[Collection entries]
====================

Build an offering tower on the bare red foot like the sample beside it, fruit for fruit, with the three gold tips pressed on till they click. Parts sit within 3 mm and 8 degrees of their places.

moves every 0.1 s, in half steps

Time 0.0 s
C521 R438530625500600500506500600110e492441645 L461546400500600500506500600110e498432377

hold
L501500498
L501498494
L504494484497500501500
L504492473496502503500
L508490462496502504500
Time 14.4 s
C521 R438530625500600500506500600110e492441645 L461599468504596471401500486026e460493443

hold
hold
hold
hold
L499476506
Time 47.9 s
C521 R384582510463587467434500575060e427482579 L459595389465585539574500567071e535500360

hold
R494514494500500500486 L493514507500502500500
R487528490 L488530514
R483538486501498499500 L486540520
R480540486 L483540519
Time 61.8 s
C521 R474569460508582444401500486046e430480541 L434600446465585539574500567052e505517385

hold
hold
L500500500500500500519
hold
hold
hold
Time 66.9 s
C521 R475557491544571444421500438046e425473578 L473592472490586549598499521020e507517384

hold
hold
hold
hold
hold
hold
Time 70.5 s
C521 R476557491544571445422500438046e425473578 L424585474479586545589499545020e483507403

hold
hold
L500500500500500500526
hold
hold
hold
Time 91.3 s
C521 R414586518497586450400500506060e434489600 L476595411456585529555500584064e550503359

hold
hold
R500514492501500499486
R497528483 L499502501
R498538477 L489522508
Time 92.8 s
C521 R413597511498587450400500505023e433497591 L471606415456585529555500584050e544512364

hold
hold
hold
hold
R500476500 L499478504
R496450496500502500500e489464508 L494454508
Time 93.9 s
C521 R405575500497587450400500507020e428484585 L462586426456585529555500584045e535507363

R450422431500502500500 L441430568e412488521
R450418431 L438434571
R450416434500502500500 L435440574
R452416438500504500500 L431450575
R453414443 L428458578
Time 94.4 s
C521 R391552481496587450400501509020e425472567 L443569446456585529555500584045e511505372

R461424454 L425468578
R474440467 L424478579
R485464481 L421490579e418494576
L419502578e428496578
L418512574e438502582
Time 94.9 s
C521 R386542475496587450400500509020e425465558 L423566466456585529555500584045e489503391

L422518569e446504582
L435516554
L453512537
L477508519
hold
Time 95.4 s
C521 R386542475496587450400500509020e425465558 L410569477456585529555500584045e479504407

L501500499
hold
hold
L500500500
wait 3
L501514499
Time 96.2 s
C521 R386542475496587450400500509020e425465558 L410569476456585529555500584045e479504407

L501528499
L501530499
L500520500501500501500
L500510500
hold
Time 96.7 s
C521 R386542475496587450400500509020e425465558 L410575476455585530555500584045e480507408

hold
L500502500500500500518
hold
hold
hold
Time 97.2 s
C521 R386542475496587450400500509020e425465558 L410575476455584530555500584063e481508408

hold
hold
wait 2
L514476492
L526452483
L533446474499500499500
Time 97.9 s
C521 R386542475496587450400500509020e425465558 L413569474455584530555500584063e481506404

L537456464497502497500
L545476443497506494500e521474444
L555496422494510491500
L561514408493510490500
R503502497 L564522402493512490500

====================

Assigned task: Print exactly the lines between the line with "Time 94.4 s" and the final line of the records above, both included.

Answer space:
Time 94.4 s
C521 R391552481496587450400501509020e425472567 L443569446456585529555500584045e511505372

R461424454 L425468578
R474440467 L424478579
R485464481 L421490579e418494576
L419502578e428496578
L418512574e438502582
Time 94.9 s
C521 R386542475496587450400500509020e425465558 L423566466456585529555500584045e489503391

L422518569e446504582
L435516554
L453512537
L477508519
hold
Time 95.4 s
C521 R386542475496587450400500509020e425465558 L410569477456585529555500584045e479504407

L501500499
hold
hold
L500500500
wait 3
L501514499
Time 96.2 s
C521 R386542475496587450400500509020e425465558 L410569476456585529555500584045e479504407

L501528499
L501530499
L500520500501500501500
L500510500
hold
Time 96.7 s
C521 R386542475496587450400500509020e425465558 L410575476455585530555500584045e480507408

hold
L500502500500500500518
hold
hold
hold
Time 97.2 s
C521 R386542475496587450400500509020e425465558 L410575476455584530555500584063e481508408

hold
hold
wait 2
L514476492
L526452483
L533446474499500499500
Time 97.9 s
C521 R386542475496587450400500509020e425465558 L413569474455584530555500584063e481506404

L537456464497502497500
L545476443497506494500e521474444
L555496422494510491500
L561514408493510490500
R503502497 L564522402493512490500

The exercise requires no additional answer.